Chroniques / Jean-Baptiste Noé
Chroniques
Jean-Baptiste Noé
Chronique
Agriculture : l’atout français
par Jean-Baptiste Noé
Les émeutes paysannes remettent sur le devant de la scène l’importance du secteur agricole pour la puissance française. Que ce soit la production ou la transformation, l’agriculture est un pilier majeur de la puissance, mais un pilier qui s’effrite.
Même avec les centrales nucléaires, le numérique et l’aviation, "pâturage et labourage" demeurent parmi les "mamelles de la France", selon la formule de Sully à l’époque d’Henri IV. Des mamelles qui servent les exportations, qui tirent derrière elle la production de semences, de machines-outils, de transformations alimentaires. Avec près de 17 % de la production agricole en Europe, la France occupe toujours la première place, devant l’Allemagne et l’Italie. Céréales, viandes bovines, lin, œufs, semences, sucre, volailles, porcs, vins entrent dans la liste de l’excellence productive française.
Puissance exportatrice
Mais depuis les années 2010, la dynamique agricole s’est enrayée. Dans le rapport sénatorial de septembre 2022, "Compétitivité de la ferme France", les sénateurs auteurs du rapport constatent un progressif affaissement de la production et des exportations françaises. De deuxième exportateur mondial dans les années 1990, la France est descendue à la sixième place en 2015, dépassée par les Pays-Bas, l’Allemagne, la Chine et le Brésil. Ses parts de marché sont passées de 11 % en 1990 à moins de 5 % en 2021. L’Union européenne peut avoir ses parts de responsabilités dans l’étouffement du secteur agricole français et son déclassement, mais les normes de l’UE s’appliquent aussi à l’Allemagne et aux Pays-Bas, qui connaissent pourtant une croissance faisant qu’ils ont dépassé la France.

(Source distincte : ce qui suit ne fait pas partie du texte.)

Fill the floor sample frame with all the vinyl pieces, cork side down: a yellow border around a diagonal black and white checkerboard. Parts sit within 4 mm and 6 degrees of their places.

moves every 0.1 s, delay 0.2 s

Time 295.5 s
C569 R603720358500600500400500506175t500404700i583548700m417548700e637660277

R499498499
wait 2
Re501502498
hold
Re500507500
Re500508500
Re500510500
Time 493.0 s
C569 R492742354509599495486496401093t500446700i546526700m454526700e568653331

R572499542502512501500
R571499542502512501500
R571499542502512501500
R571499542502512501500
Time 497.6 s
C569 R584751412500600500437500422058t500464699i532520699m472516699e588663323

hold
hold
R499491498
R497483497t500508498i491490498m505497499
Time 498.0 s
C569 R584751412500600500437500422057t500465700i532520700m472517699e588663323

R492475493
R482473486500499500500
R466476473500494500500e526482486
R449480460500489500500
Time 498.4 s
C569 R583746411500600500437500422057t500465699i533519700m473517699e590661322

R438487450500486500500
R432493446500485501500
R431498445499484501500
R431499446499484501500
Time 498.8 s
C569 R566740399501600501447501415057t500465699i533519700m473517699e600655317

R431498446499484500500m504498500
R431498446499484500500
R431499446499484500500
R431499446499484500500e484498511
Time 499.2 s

S’il y a des responsabilités externes à ce déclassement, les facteurs internes sont réels et doivent être traités.
Toujours selon les données de ce rapport sénatorial, les exportations agricoles et agroalimentaires françaises se sont montées à 70 milliards d’euros en 2021, soit 1,8 fois plus qu’en 2000. Il y a donc une croissance en vingt ans, mais une croissance insuffisante pour éviter de se faire doubler par les voisins européens. Les exportations se font pour 50 % vers des pays de l’UE et pour 50 % vers des pays hors UE, cette catégorie étant en croissance quand la part UE décroît. Les principaux clients de la France sont la Belgique, l’Allemagne, les États-Unis, l’Italie, le Royaume-Uni (même après le Brexit), l’Espagne, la Chine et les Pays-Bas. Parmi ces huit pays, six ont une frontière directe avec la France, preuve que les exportations se font principalement dans l’horizon proche.
Quant aux importations, elles viennent essentiellement d’Espagne, du Benelux, d’Allemagne, d’Italie, du Royaume-Uni, de Pologne, de Suisse et du Maroc. Là aussi des pays proches, avec la particularité de la Suisse, qui s’impose comme un grand pays agricole.
Le vin et le bois
Le ministère de l’Agriculture fournit d’utiles données sur les exportations des secteurs agricoles. En 2022, ce sont les vins et les spiritueux qui exportent le plus avec 19 297 millions €. Puis viennent le secteur des bois et dérivés (12 852 M€), les céréales (11 974 M€), les produits d’épicerie (10 913 M€). Ces quatre secteurs représentent 56,8 % du montant des exportations agricoles françaises, la viande et les fruits et légumes arrivant en 6e et 7e position.
Si ces secteurs sont essentiels pour l’économie française et tout ce qui vit du sillage du monde agricole, ils sont bien évidemment essentiels surtout pour la survie de la population française. Il ne faudrait pas que les leçons ukrainiennes soient déjà oubliées, quand la fermeture des ports de la mer Noire, en bloquant l’exportation des céréales, a menacé de disette les pays africains. Aujourd’hui, ce sont les pays d’Asie, notamment le Vietnam et les Philippines, qui sont déstabilisés par la hausse du prix du riz et par la limitation des exportations rizicoles indiennes, qui fragilisent la chaîne alimentaire asiatique.
Il y aura toujours des importations de produits agricoles, mais si la France devenait trop dépendante des chaînes mondiales, elle se mettrait sous le joug potentiel d’une crise ou d’une guerre. Fermeture des ports de la mer Noire, blocage de la mer Rouge à la suite des attaques houthis, fragilisation du canal de Panama : les chaînes du commerce mondial sont fragiles et peuvent rapidement mettre sous tensions des pays qui se croyaient à l’abri.